Rickets in children was a widespread problem in Roman times, research into thousands of skeletons across Europe has revealed.

The findings reveal that vitamin D deficiency which causes rickets, a condition whose signs include skeletal deformity and bone pain, “is far from being a new problem”.

A century ago, rickets was rife in children, due to crowded urban living and industrial pollution which meant they were not exposed to sufficient sunlight to help make vitamin D in the body.

A skeleton showing evidence of rickets (Historic England/PA)
A skeleton showing evidence of rickets (Historic England/PA)

After mostly disappearing in the western world during the early 20th century as food was fortified with vitamin D, rickets has been on the rise in the UK in recent years, although levels are still relatively low.

Now research looking at 2,787 skeletons from 18 cemeteries across the Roman Empire, from England to the Mediterranean, shows how the problem was widespread 1,500 to 2,000 years ago.

Though vitamin D was not as bad a problem in Roman times as in the Victorian era, evidence for rickets was found in more than one in 20 children whose skeletons were studied, with most cases seen in infants.

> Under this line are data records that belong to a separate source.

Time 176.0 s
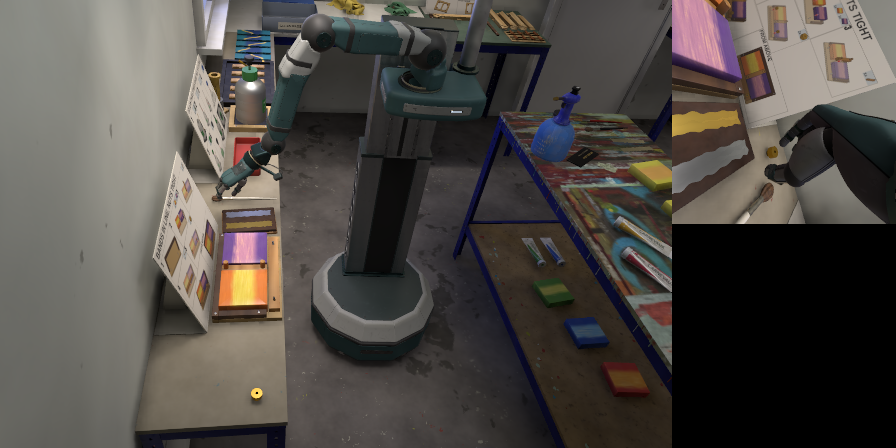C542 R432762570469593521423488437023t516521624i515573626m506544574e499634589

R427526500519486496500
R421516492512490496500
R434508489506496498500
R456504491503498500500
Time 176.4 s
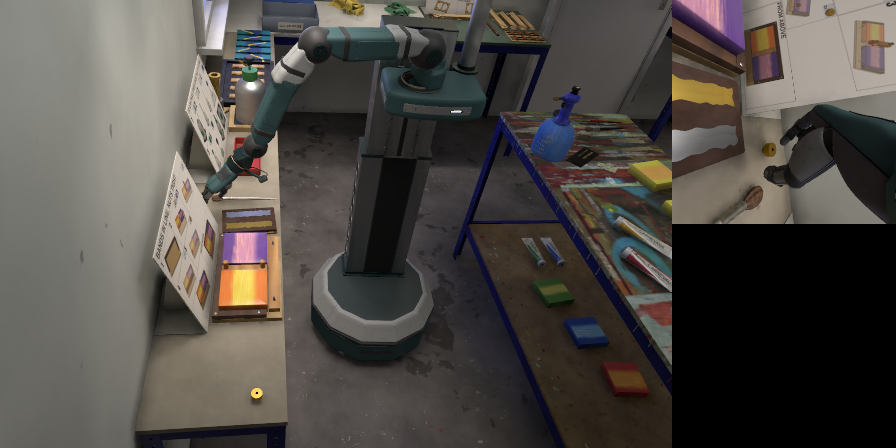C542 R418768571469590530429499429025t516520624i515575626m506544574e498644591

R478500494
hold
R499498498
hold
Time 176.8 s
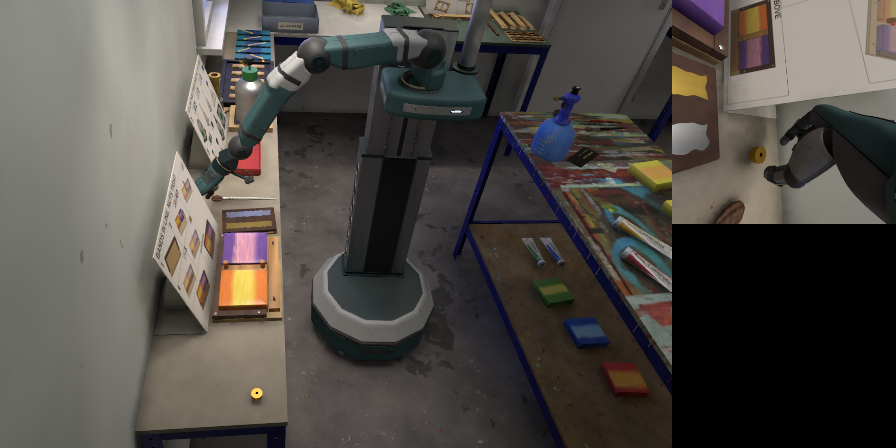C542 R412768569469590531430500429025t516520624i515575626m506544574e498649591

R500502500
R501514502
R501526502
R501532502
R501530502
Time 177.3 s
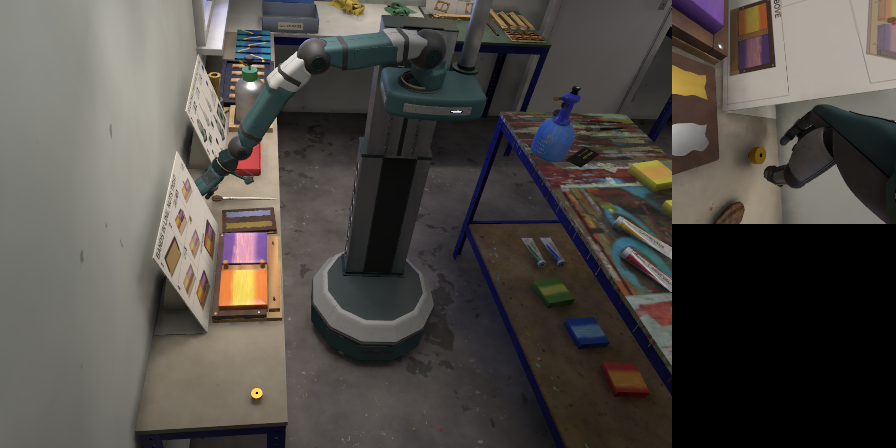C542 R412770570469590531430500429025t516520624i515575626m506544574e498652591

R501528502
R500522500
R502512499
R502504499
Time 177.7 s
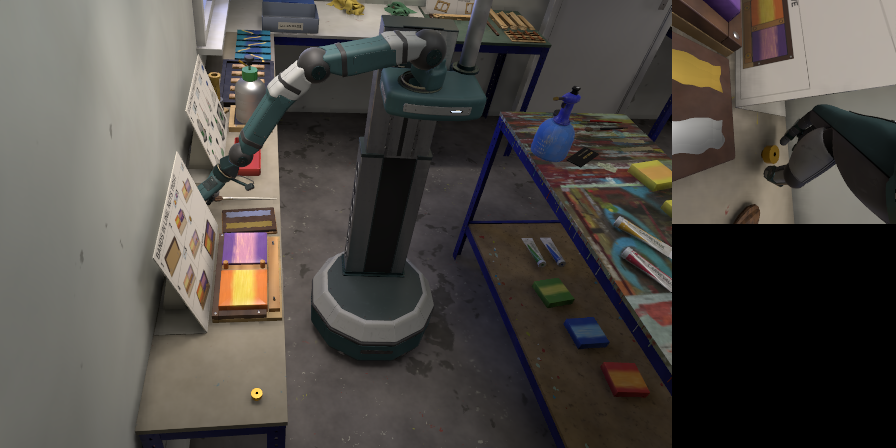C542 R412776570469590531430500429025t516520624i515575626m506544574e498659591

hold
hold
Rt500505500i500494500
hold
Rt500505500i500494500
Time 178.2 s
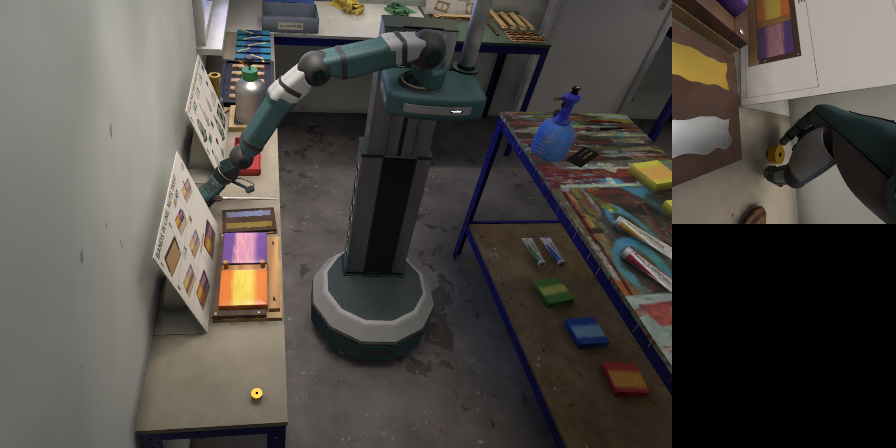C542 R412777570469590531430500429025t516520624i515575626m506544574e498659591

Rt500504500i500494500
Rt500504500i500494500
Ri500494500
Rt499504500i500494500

Rickets in children was more common in northern parts of the Roman Empire such as England, the study by government heritage agency Historic England and McMaster University in Canada shows.

Around one in 10 of the youngsters from English cemeteries was suffering the bone disorder, according to the study published in the American Journal of Physical Anthropology.

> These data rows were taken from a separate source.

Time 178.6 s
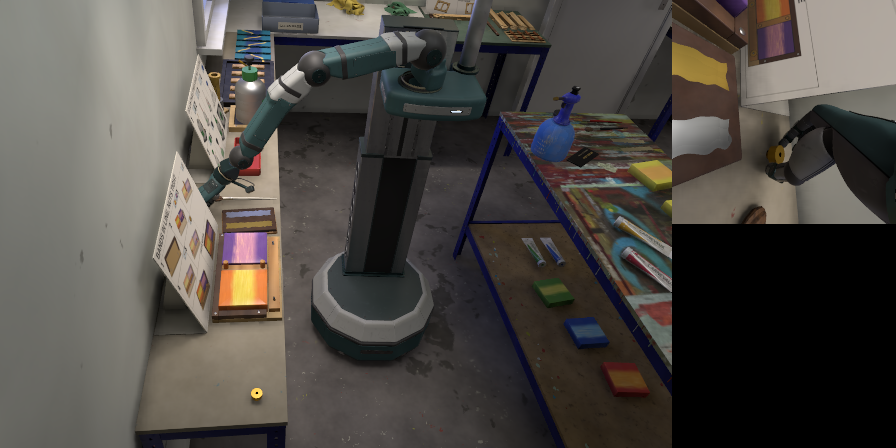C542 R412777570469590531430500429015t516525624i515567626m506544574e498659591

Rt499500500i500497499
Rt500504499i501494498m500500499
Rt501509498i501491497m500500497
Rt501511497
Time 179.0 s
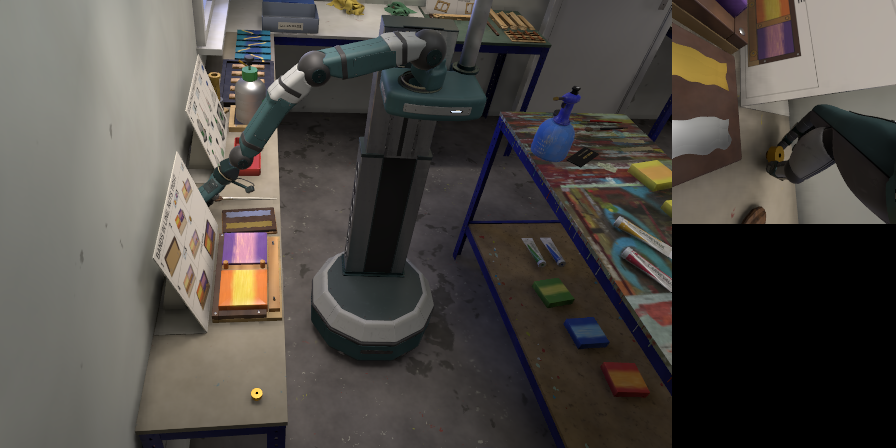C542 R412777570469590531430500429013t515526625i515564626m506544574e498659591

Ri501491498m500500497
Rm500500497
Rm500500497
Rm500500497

The researchers said weaker sunshine at northern latitudes makes vitamin D synthesis less effective, but the high number of infants with the deficiency suggests the way very young children were cared for could also be to blame.

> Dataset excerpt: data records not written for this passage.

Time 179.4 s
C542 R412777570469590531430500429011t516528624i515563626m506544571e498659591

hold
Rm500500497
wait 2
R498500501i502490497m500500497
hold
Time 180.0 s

Colder conditions may have meant babies were kept indoors more, away from sunshine, while pregnant mothers may have been vitamin D deficient and passed this on to their children.

Simon Mays, a human skeletal biologist at Historic England, said: “Our study shows that vitamin D deficiency is far from being a new problem – even 2,000 years ago people, especially babies, were at risk.

“Being indoors away from sunshine was probably a key factor.

“Infant care practices that were innocuous in a Mediterranean climate may have been enough to tip babies into vitamin D deficiency under cloudy northern skies.”

An illustration shows how mothers and babies in the Roman Empire may have stayed indoors away from sunlight (Judith Dobie/Historic England/PA)

Vitamin D deficiency in Roman times was no more common in towns than in the countryside – unlike in the 19th century.

This is because most Roman towns were fairly small in comparison to the industrialised cities of the Victorian era and did not have the same levels of pollution which would block out the sunlight, the researchers said.

But one place in the study, a cemetery near Ostia, Italy, bucked this trend with a high number of skeletons with rickets.

Ostia was a port town which was densely populated and many people lived in multi-storey apartment buildings.

Megan Brickley of McMaster University said: “Living in apartments with small windows, in blocks that were closely spaced around courtyards and narrow streets, may have meant that many children weren’t exposed to enough sunlight to prevent vitamin D deficiency.”